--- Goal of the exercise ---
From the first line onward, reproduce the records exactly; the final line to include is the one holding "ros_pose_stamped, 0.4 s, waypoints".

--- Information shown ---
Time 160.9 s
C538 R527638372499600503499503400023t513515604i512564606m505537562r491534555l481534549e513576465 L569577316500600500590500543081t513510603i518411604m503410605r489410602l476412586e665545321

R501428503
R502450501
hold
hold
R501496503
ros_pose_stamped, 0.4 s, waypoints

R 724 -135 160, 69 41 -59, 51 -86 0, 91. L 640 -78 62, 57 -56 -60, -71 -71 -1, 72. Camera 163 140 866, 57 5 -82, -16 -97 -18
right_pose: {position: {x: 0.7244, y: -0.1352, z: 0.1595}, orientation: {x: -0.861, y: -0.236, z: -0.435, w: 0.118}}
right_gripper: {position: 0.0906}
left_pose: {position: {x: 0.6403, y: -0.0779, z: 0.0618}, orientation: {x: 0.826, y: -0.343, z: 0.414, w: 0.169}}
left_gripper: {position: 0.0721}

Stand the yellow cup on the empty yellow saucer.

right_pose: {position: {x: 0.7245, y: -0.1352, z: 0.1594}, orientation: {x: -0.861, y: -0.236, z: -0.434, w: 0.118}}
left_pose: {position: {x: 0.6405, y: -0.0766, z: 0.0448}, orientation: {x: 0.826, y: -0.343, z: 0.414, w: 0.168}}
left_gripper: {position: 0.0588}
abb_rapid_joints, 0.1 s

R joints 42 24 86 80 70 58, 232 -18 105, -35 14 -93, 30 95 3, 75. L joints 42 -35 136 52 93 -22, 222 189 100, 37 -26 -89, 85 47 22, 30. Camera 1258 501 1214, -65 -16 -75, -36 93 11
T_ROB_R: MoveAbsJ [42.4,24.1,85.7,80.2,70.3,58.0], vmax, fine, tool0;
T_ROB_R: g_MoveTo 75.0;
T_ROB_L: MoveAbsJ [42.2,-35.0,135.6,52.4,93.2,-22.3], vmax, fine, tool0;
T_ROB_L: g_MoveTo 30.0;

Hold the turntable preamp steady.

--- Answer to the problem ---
Time 160.9 s
C538 R527638372499600503499503400023t513515604i512564606m505537562r491534555l481534549e513576465 L569577316500600500590500543081t513510603i518411604m503410605r489410602l476412586e665545321

R501428503
R502450501
hold
hold
R501496503
ros_pose_stamped, 0.4 s, waypoints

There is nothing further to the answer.